もちろん海外で部品を調達する最大の理由は国内では手に入らないからなのですが、この手に入らない・・・というのが曲者で、自動車部品には様々な流通経路があり、一概に手に入らないとは言えない部分もあるのです。

アルファ・ロメオを例に取ると、通常の調達ルートはインポーターであるフィアットグループ・オートモービルズ・ジャパン(旧FAJ)からとなります。インポーターは責任在庫として自分達が輸入したクルマの部品は日本国内で在庫を持っていますので、殆どの整備工場はこの調達ルートで部品をオーダーします。ディーラーなどは在庫データベースの端末を持っており、その場で在庫の有無を確認することができますので、もし幸いなことに国内で部品があれば、中1日程度で部品を手に入れることが可能です。しかし、不幸にも国内在庫がなく、本国在庫であった場合には暫く待たなければなりません。これが一般的に「本国オーダー」と呼ばれているもので、1個の部品をイタリアから日本に送るのはあまりに不経済ですので、通常は数ヶ月に一度、まとめてこうしてオーダーされた部品が送られてきます。タイミングがうまく合えば1ヵ月程度で部品は届くのですが、最悪だと半年ほど待たされる場合もあります。

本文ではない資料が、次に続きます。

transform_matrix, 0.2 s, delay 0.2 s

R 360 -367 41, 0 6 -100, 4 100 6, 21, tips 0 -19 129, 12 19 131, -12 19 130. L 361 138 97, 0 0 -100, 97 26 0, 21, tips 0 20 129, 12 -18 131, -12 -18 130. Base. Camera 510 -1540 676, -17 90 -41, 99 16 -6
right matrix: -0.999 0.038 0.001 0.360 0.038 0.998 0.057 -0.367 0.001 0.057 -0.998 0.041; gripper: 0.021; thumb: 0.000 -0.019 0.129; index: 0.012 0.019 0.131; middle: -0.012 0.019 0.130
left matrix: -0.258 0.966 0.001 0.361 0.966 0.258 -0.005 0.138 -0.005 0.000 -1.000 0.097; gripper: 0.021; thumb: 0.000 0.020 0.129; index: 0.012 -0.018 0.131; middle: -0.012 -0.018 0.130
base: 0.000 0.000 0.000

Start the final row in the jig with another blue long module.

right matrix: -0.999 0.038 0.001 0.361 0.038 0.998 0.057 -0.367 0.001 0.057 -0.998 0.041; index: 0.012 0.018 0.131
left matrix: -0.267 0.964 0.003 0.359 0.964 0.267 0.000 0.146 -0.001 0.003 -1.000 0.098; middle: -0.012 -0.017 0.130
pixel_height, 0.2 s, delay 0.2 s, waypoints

そして本国在庫もない場合は、「欠品」という状態になるのですが、欠品にも2種類あり、一次的な欠品で再生産されるものと、生産中止によりもう二度と手に入らないものがあるのです。
本国の在庫データベースを確認すればそのどちらであるかが分かるそうなのですが、再生産予定のある欠品であったとしても、その再生産がいつになるかは、何せ相手はイタリア人ですので、「神のみぞ知る」という状態ですから、もはやこれは「手に入らない」と考えるのが妥当でしょう。
以上のように、正規の部品ルートでは国内在庫でない場合はまずアキラメるのが普通で、殆どの整備工場は国内在庫がなければ、この時点で投げ出してしまうのが当然だと思います。

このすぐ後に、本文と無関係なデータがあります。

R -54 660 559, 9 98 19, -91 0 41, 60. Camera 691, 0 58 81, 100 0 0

それでもアキラメられない場合は、国内二次ルートと呼ばれる独立した部品問屋に在庫を照会することになります。現在では大阪藤栄商会とキオラパーツセンターが有名ですが、これらの問屋は独自のルートで入手した部品を在庫で持っていますので、正規ルートで欠品となっている部品も在庫していることがあります。

通常はここまで探してなければ日本国内にその部品はない・・・ということになりますが、更にスペシャルショップは自分達の顧客のためにこうした手に入りにくい部品を持っている場合があります。
しかし、残念ながらそれを探す方法は、一軒一軒聞いてみるしかありませんし、もし仮にあったとしても前記のように、これらの部品はあくまでその店の顧客のための部品ですので必ずしも売ってくれるとは限らないのです。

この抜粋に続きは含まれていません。